Никаких двусмысленностей не допускалось. На вечерах существовало неписаное правило, чтобы не происходило после вечера, на мужчину или женщину никаких обязательств это не накладывало. Свою возлюбленную или возлюбленного надо было завоёвывать вновь. Появление на вечере совсем не обязывало откликаться на чей-то призыв. Интимная близость, когда человек, безразлично мужчина или женщина, в полной беззащитности раскрывается перед другим, очень тонкая сфера и любой неверный жест или слово могут спугнуть наметившееся сближение.
Отец Леклерка перебрался на работу и жительство в Ватикан и изучал католические манускрипты и теологические труды. Пять лет назад он поразил сына, в свои шестьдесят лет, без памяти влюбившись в молоденькую двадцатипятилетнюю сотрудницу. Как Пьер понял, та отвечала ему тем же и он, посмеиваясь, наблюдал их любовное воркованье. Никакими особыми женскими статями – он отметил это чисто автоматически, даже не задумываясь – Ирэн не отличалась. Ни высокого полного бюста, ни крутых бёдер, ни зовущих чувственных губ она не имела.
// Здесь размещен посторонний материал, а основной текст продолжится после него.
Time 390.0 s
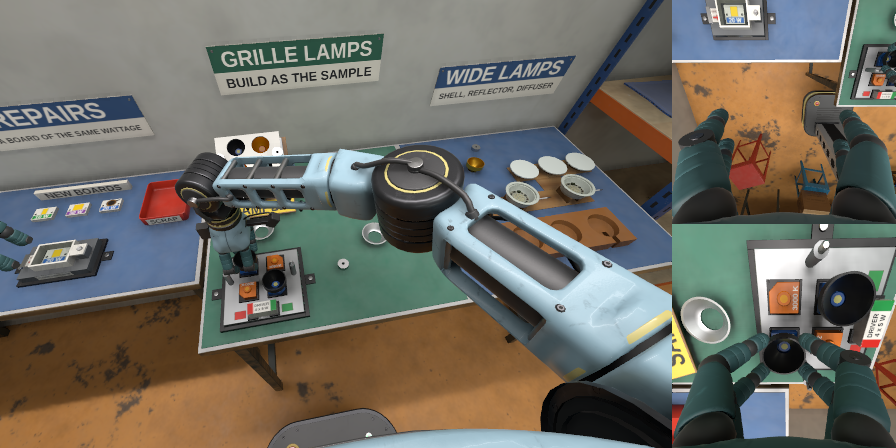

Правда, насчёт бюста он не мог быть точно уверен, девушка одевалась в просторную бесформенную блузу, закрывавшую тело до шеи. Зато внизу всё было достаточно открыто: коротенькие шортики едва выглядывали из-под краёв блузы. Тонкие в лодыжках ноги отличались стройностью, ходила она обычно босиком. Всё это он отметил в свой первый приезд к ним, бросив на неё заинтересованный взгляд. К нему она относилась непринуждённо, с детской непосредственностью. Натурой она была весьма и весьма одарённой. С тем весёлым беспорядком, который она устроила в квартире отца, не могла справиться даже прилежная хозяйка. Наученный горьким опытом, Пьер, проведывая их, вначале заходил в продуктовый центр. Для того чтобы в современном мире оставаться вечером без крошки съестного, нужно было обладать поистине великим даром.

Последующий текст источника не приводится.